Faculty Spotlight: Professor Robb Hernández on Latinx Art and Museum Studies

By Elizabeth Bolger

Robb Hernández, who joined Fordham University as an Associate Professor of English in 2020, discusses the Race, Empire and Coloniality area group, his graduate course “Exhibiting Latinidad”, and remedying the lack of investment in Latinx cultural production.

EB: Thank you so much for agreeing to speak with me, Professor Hernández. I recently spoke with James Kim about the formation of the Race, Empire and Coloniality area group at Fordham. I was wondering, when did you first study Race, Empire, and Coloniality in literature? What led you to work in this area of study?
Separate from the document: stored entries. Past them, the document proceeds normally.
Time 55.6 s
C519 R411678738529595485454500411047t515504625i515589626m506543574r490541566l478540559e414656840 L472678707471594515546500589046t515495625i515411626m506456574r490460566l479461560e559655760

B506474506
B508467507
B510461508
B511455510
RH: Life and politics. As someone who self identifies as an activist scholar, I didn’t choose this topic; this topic chose me. I elected to pick up that torch and continue to march with it. I was a double major in journalism and ethnic studies as an undergrad, and between those two fields, I had the opportunity to think about hegemony, power, and ways to subvert authority in the newsroom. It compelled me to tell stories that wouldn’t otherwise be told. This got me into Latinx visual culture studies and film studies.
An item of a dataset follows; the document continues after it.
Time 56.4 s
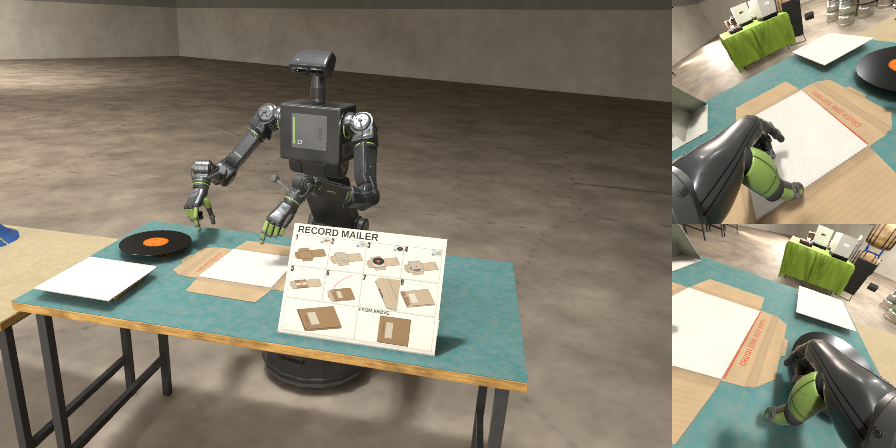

EB: How do you see yourself figuring into this area at Fordham? What courses are you teaching that fall under this area of study? 

RH: This spring, I’ll be teaching a course “Exhibiting Latinidad” on Latinx art and museum studies. Latinx art history is rather nascent, despite the fact that Latinxs have been a part of this territory for centuries. The course is an attempt to interrogate the colonial power of the museum and the way that display politics and exhibition design creates social hierarchy and power. We’ll be looking at how Latinx artists and curators have found radical ways to interpret and represent their culture. Students will be encouraged to use online software to design their own exhibitions. I am excited to help students in that class find ways to develop a curatorial voice and move above and beyond the traditional measure of scholarship and to think of other forms of writing and scholarship. I am a curator and I did an exhibition with the Getty Foundation called, Mundos Alternos: Art and Science Fiction in the Americas, at University of California, Riverside ARTSblock in 2017. In 2019, it traveled to the Queens Museum and Leslie Lohman Museum of Lesbian and Gay Art. It looks at speculative aesthetics in the last three decades to think about how artists are reimagining citizenship and borders and reoccupying the toxic language of the alien to rewrite a future that otherwise feels quite bleak.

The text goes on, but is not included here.